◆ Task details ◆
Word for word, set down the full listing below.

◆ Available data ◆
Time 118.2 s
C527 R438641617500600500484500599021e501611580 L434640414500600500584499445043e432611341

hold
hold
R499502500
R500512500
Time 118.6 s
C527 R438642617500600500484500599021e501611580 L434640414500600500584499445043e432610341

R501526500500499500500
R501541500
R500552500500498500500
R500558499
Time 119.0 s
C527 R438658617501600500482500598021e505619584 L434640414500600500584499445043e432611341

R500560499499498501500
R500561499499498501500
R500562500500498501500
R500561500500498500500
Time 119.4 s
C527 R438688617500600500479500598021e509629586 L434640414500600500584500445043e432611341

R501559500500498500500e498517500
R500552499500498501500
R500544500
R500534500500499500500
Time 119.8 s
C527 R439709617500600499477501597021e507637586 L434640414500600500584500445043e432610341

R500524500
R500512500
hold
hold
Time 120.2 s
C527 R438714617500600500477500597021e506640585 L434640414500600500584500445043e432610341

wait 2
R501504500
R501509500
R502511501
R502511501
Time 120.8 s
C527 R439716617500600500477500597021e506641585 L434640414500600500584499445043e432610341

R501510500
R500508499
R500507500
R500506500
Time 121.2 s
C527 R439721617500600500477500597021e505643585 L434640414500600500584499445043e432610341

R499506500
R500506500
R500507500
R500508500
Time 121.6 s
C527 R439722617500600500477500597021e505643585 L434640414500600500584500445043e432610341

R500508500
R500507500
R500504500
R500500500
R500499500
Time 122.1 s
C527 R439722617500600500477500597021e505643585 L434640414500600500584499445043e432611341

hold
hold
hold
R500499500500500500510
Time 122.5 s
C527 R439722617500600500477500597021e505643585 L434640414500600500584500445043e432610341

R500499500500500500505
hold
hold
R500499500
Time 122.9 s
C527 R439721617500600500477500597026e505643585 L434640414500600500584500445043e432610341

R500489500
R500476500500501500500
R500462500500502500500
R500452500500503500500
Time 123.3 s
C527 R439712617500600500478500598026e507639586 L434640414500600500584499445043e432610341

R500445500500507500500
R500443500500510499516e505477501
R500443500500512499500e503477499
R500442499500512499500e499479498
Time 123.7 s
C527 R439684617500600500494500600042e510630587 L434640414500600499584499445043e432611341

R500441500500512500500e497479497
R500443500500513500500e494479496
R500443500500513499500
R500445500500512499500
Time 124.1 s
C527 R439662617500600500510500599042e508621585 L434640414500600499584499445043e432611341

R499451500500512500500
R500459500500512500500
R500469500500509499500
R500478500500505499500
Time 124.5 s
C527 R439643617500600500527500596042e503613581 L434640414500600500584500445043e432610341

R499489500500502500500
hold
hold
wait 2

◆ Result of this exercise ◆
Time 118.2 s
C527 R438641617500600500484500599021e501611580 L434640414500600500584499445043e432611341

hold
hold
R499502500
R500512500
Time 118.6 s
C527 R438642617500600500484500599021e501611580 L434640414500600500584499445043e432610341

R501526500500499500500
R501541500
R500552500500498500500
R500558499
Time 119.0 s
C527 R438658617501600500482500598021e505619584 L434640414500600500584499445043e432611341

R500560499499498501500
R500561499499498501500
R500562500500498501500
R500561500500498500500
Time 119.4 s
C527 R438688617500600500479500598021e509629586 L434640414500600500584500445043e432611341

R501559500500498500500e498517500
R500552499500498501500
R500544500
R500534500500499500500
Time 119.8 s
C527 R439709617500600499477501597021e507637586 L434640414500600500584500445043e432610341

R500524500
R500512500
hold
hold
Time 120.2 s
C527 R438714617500600500477500597021e506640585 L434640414500600500584500445043e432610341

wait 2
R501504500
R501509500
R502511501
R502511501
Time 120.8 s
C527 R439716617500600500477500597021e506641585 L434640414500600500584499445043e432610341

R501510500
R500508499
R500507500
R500506500
Time 121.2 s
C527 R439721617500600500477500597021e505643585 L434640414500600500584499445043e432610341

R499506500
R500506500
R500507500
R500508500
Time 121.6 s
C527 R439722617500600500477500597021e505643585 L434640414500600500584500445043e432610341

R500508500
R500507500
R500504500
R500500500
R500499500
Time 122.1 s
C527 R439722617500600500477500597021e505643585 L434640414500600500584499445043e432611341

hold
hold
hold
R500499500500500500510
Time 122.5 s
C527 R439722617500600500477500597021e505643585 L434640414500600500584500445043e432610341

R500499500500500500505
hold
hold
R500499500
Time 122.9 s
C527 R439721617500600500477500597026e505643585 L434640414500600500584500445043e432610341

R500489500
R500476500500501500500
R500462500500502500500
R500452500500503500500
Time 123.3 s
C527 R439712617500600500478500598026e507639586 L434640414500600500584499445043e432610341

R500445500500507500500
R500443500500510499516e505477501
R500443500500512499500e503477499
R500442499500512499500e499479498
Time 123.7 s
C527 R439684617500600500494500600042e510630587 L434640414500600499584499445043e432611341

R500441500500512500500e497479497
R500443500500513500500e494479496
R500443500500513499500
R500445500500512499500
Time 124.1 s
C527 R439662617500600500510500599042e508621585 L434640414500600499584499445043e432611341

R499451500500512500500
R500459500500512500500
R500469500500509499500
R500478500500505499500
Time 124.5 s
C527 R439643617500600500527500596042e503613581 L434640414500600500584500445043e432610341

R499489500500502500500
hold
hold
wait 2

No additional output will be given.